Menurut Strauss dalam “Dukun dan Sihirnya” (1949), dukun dan santet dapat berjalan efektif jika tiga unsur ini saling terikat.
Pertama, kepercayaan sang dukun atas keefektifan prosedur teknik yang digunakan. Dukun harus punya keyakinan atas kelancaran praktik. Biasanya, dukun akan memberikan berbagai macam cerita agar pasien atau korban percaya. Cara ini dilakukan Boaz ketika menyamar menjadi dukun.
Kedua, orang sakit atau target sihir harus percaya juga atas praktik dukun. Biasanya, rasa kepercayaan ini muncul berkaitan dengan emosi yang mempengaruhi pikiran. Orang sakit, misalnya, yang pasrah atas penyakitnya tentu tidak punya pemikiran normal untuk memahami masalah. Maka, dia pun lari ke dukun.
Ketiga, harus ada dukungan dari masyarakat atau pihak ketiga yang bisa menambah keyakinan dukun, sehingga bisa mempengaruhi korban atau pasien terkait efektivitas kerja sihir.
Misalkan, X sakit parah dan awalnya tidak percaya dukun dan sihir. Namun, akibat berada di lingkungan yang memercayai dukun dan sihir, maka X ikut-ikutan mempercayai kedua hal magis tersebut.
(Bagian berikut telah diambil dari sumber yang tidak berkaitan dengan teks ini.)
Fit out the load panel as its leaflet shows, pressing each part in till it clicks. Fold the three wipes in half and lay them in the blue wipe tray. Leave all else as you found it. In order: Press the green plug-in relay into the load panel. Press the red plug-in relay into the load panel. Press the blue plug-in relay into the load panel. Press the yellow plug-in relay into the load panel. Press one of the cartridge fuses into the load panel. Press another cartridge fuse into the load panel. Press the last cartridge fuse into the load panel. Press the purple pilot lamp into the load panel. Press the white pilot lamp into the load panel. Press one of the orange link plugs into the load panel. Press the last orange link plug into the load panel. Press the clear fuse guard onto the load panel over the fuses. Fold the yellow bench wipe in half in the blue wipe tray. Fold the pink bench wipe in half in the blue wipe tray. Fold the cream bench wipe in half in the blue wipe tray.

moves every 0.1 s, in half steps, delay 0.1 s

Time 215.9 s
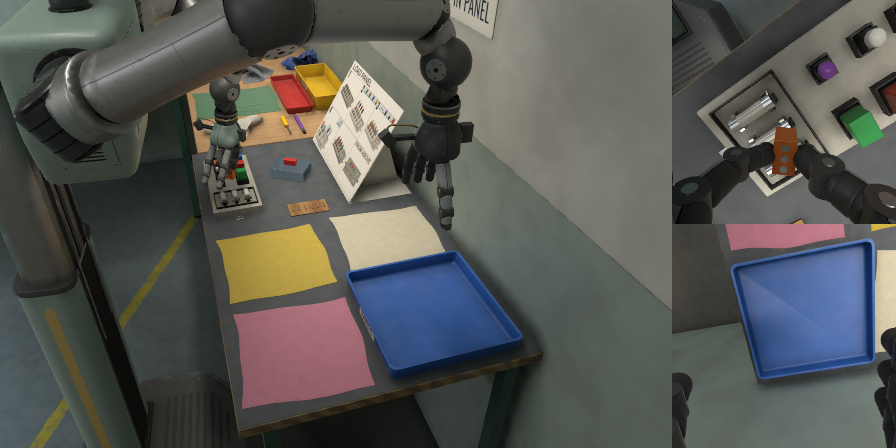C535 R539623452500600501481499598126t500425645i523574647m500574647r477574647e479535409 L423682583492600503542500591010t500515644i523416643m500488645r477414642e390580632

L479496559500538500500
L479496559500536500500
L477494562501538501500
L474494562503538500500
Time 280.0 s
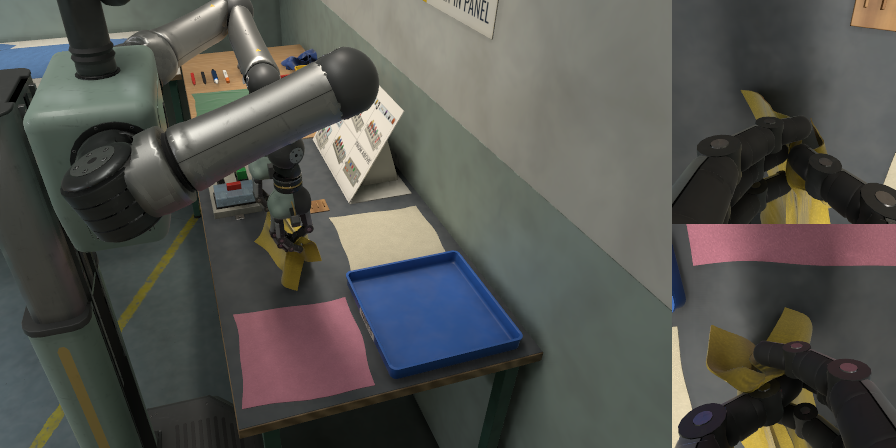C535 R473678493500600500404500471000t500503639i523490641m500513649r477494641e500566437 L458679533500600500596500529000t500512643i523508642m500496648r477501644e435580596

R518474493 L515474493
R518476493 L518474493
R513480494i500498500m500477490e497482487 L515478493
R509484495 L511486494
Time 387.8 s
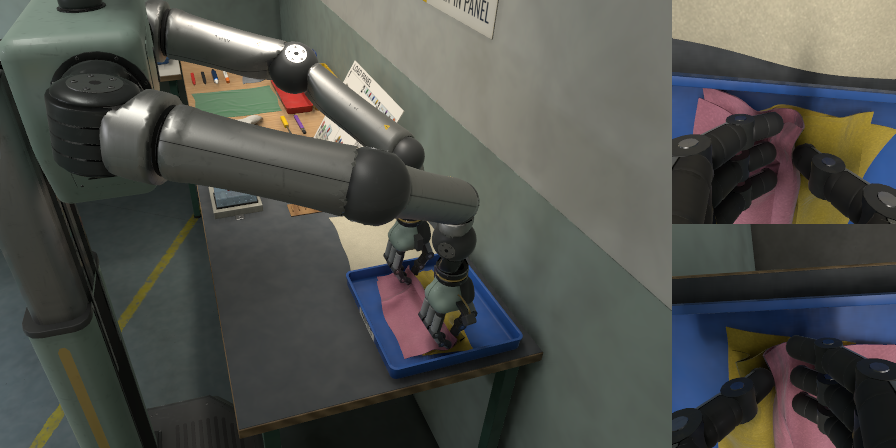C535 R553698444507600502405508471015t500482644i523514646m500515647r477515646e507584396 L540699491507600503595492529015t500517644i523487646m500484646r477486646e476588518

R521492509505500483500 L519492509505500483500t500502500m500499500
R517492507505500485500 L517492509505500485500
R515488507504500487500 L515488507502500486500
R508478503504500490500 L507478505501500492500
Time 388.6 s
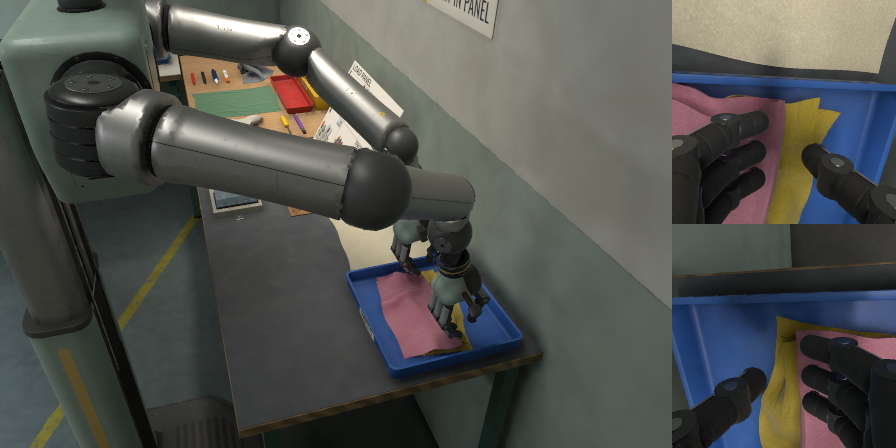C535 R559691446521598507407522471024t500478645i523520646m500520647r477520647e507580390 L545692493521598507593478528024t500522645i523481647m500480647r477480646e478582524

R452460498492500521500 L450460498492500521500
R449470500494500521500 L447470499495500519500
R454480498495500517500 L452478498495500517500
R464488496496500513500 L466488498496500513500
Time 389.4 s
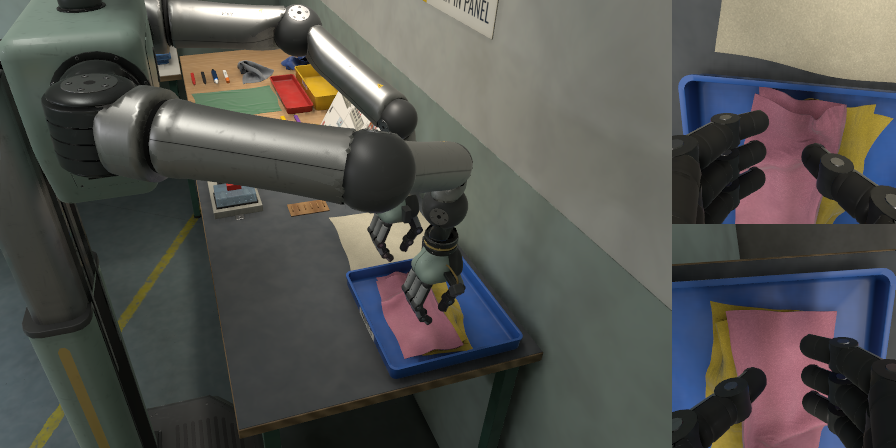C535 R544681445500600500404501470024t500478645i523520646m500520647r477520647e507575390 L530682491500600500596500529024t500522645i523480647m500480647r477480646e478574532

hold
Alhasil, timbul rasa kepercayaan dari X atas praktik dukun dan sihir.
Dari ketiga unsur tersebut, jika satu saja tidak ada, maka sihir tidak akan berhasil. Dukun pun gagal mengobati penyakit atau melakukan serangan santet. Berarti kepercayaan menjadi penting baik di pihak dukun, pasien atau korban, dan masyarakat.
Levi-Strauss menyebut ketiga ini sebagai “Kompleks Shaman”. Atas dasar ini pula, santet atau sihir tak bisa berjalan apabila ada orang yang tidak percaya. Bukan karena orang tersebut kebal, tapi murni soal kepercayaan.